Putting the fun of guessing composers and identifying parallels to one side, this excellent disc provides an entirely justified survey of a composer largely overlooked and, at times, mocked by history. At the end of the day, this is very good music, masterly written and showing consummate command of orchestration. Howard Griffiths is clearly a committed Boieldieuian whose sympathies for this music are manifestly obvious in every bar. Its charming melodies, its delightful effects (such as the echoing passagework of the Overture to La Dame Blanche) and its often ingenious use of instrumental colour are allowed full reign under Griffiths’ enthusiastic and insightful direction, and the Orchestra della Svizzera Italiana plays its heart out for him. This may not be one of Europe’s most famous orchestras, but its playing here is positively inspired, and is greatly enhanced by an unusually full-bodied and vivid recording from the CPO engineers.

While the overtures show Boieldieu pandering to the Rossini-mania of early 19th century Paris, the Piano Concerto is a very different work. Boieldieu’s modern day reputation is sustained by his Harp Concerto, but the Piano Concerto, composed in 1792 almost a decade before the one for harp, is certainly worth an airing on the strength of this effervescent performance, even if it lacks the maturity and polish of the later work. The first of its two movements is very much the weaker, and opens with a somewhat predictable orchestral ritornello which seems to be fighting with itself to find a clear idea to pass on to the soloist. There is an uncomfortable sparseness in the orchestration, too, which Griffiths brushes aside in his vigorous pacing and nice sense of overall shape. But one does experience a sense of relief when the piano eventually puts in an appearance, for it seems to focus Boieldieu’s mind on higher things. Again we can possibly find some gestures which remind us of his contemporaries, but if the 17-year-old Boieldieu had a distinctive voice it is in the easy juxtaposition of florid display and quasi-operatic gesture; things which suit the piano perfectly.

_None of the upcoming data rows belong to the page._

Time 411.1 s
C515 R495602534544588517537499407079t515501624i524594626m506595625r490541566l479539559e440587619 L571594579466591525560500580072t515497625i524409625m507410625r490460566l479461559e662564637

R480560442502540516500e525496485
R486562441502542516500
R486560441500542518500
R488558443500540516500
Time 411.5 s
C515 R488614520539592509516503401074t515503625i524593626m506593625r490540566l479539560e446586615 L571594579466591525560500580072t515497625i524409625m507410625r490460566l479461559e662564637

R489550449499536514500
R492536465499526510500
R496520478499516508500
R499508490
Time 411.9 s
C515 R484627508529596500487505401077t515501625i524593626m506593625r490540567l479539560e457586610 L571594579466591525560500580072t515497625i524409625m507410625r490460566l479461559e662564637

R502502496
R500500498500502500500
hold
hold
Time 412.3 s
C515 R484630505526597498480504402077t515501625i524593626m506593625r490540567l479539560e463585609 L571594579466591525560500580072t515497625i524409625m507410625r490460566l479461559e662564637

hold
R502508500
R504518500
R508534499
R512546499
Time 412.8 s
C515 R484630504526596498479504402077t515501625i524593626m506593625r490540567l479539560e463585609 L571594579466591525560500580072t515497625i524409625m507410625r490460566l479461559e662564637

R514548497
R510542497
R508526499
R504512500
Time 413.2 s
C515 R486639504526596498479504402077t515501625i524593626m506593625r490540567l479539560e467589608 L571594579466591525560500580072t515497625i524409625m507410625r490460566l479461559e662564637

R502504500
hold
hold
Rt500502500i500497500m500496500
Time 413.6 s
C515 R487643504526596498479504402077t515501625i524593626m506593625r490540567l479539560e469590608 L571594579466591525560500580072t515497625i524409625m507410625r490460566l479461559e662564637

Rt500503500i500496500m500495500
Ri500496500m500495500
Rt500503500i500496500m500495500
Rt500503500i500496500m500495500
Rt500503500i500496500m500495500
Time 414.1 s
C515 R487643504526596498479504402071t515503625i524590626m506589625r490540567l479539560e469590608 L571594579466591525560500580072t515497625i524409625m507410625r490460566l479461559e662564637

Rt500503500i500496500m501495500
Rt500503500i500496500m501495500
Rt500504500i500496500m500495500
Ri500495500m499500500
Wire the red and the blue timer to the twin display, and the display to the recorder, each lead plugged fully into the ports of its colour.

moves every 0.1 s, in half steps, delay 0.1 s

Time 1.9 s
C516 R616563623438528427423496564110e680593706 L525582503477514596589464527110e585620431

A former student of both Paul Badura-Skoda and Rudolf Firkusny, Serbian pianist Nataša Veljkoviċ is now a little past her half-century, yet this is playing shot through with youthful vigour and freshness, easily switching between virtuoso display (if ever a Concerto underlined the need to have absolute mastery over scalework, this is it), grandstanding gesture and pathos. She has, on disc at least, established something of a reputation for opening the public’s ears to overlooked and largely unremarked concertos by forgotten composers of the 19th century, and her advocacy of what we might describe as this unchallenged repertory is clearly inspired by a belief that such music is fully deserving of a public airing. She does not try to “sell” this Boieldieu Concerto by any extravagant gesture, but allows it to exude its special qualities of grace and charm in happy partnership with Griffiths and his orchestral players. With the first movement cadenza she is positively frisky as she skips freely over a plethora of ideas not all of which seem entirely convincing but provide on this recording a brilliant exposé of gifted pianism.

The second movement comprises a set of variations on the delightfully naïve melody so eloquently given out at the start. In all the variations, it is the piano which dominates (the second, for example, presents a tireless tirade of right hand scales delivered here with amazing insouciance), and with Veljkoviċ in gloriously fluent vein and Griffiths providing gentle, often imperceptible, but always sympathetic support, in addition to a delightful piece of music, we have some truly enchanting music-making.